- Health & Wellness
- 457 views
There’s a crisis in primary health care. In some cities, almost 90 percent of primary care physicians are not accepting new patients because their practices are full. And it’s only going to get worse, warns noted physician and emeritus professor of medicine Dr. Paul Griner, author of “The Power of Patient Stories: Learning Moments in Medicine.”
“In 2014, 32 million people currently without health insurance will become insured and there will be nowhere near enough primary-care physicians to meet their needs,” Griner says. “Less than 20 percent of new physicians are entering primary care, which includes the specialties of family medicine, general internal medicine and general pediatrics.”
Griner, an internist and longtime advocate of physician-patient relationship as the first and most vital diagnostic tool, says it’s important to find a doctor who will take the time to listen to you. But first, you need to decide what kind of primary care physician will best meet your needs. For instance, a family physician can care for both you and your children. A general internist is trained for the care of adults. A geriatrician has additional training in the care of older patients. A gynecologist may also have an interest in primary care.

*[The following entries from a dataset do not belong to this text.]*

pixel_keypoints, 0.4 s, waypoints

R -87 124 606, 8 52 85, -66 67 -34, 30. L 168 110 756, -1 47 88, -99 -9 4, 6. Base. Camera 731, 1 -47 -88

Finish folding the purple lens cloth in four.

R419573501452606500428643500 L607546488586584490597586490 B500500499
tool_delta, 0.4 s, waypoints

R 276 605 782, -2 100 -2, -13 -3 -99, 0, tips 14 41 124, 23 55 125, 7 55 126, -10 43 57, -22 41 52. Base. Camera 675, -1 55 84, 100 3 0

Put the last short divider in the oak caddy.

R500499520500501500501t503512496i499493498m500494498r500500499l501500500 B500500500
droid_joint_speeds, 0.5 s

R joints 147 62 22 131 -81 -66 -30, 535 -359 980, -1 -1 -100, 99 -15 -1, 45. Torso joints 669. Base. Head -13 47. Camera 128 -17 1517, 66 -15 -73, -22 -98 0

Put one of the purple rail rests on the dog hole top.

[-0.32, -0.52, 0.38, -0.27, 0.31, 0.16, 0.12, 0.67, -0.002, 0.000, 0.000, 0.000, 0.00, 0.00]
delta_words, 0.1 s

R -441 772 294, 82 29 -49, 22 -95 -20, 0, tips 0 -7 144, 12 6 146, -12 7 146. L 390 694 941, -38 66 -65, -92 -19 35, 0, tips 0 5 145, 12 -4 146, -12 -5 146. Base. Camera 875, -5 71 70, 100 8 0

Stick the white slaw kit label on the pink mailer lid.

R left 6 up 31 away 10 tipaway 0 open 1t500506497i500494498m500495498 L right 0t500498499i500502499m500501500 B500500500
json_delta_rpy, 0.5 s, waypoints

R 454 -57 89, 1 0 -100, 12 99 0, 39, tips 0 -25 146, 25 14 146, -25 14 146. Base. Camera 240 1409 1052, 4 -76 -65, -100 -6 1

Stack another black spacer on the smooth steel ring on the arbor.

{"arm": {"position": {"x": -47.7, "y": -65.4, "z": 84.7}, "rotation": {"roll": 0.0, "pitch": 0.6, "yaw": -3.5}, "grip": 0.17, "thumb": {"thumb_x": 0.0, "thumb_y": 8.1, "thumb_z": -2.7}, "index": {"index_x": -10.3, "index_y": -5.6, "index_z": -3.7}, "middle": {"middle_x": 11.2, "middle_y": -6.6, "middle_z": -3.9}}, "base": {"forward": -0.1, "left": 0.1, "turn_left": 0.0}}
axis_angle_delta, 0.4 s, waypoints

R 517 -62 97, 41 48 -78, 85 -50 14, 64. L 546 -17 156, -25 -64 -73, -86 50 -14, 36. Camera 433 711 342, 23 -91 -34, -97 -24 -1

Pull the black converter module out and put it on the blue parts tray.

Once you’ve made that decision, he offers these suggestions for qualities to look for:
* Someone who is interested in knowing the whole patient — not just the illness. As the great Sir William Osler, Regis Professor of Medicine at Oxford, once said, “The good physician knows the disease the patient has. The great physician knows the patient who has the disease.”
* A patient-centered atmosphere in the office
* Someone who is a good listener. Most diagnoses can be made or suspected by letting the patient tell his or her story
* Someone who is willing to say, “I don’t know,” but does know where to go to get the answer, such as referring you to another doctor or using medical knowledge bases such as “Up To Date.”
* Readiness to use the latest technology for communicating with patients, such as the I-phone, e-mail or Skype.
* Someone who values team care and values the role of advanced practice nurses or physician’s assistants.
“Ask around,” Griner says. “Get recommendations from friends and colleagues; the experience of other patients is always helpful. Ask your county medical society for names of physicians who are accepting new patients, or ask the premier hospital in your area, then check their credentials and look for feedback about timeliness, friendliness, etc., on-line.”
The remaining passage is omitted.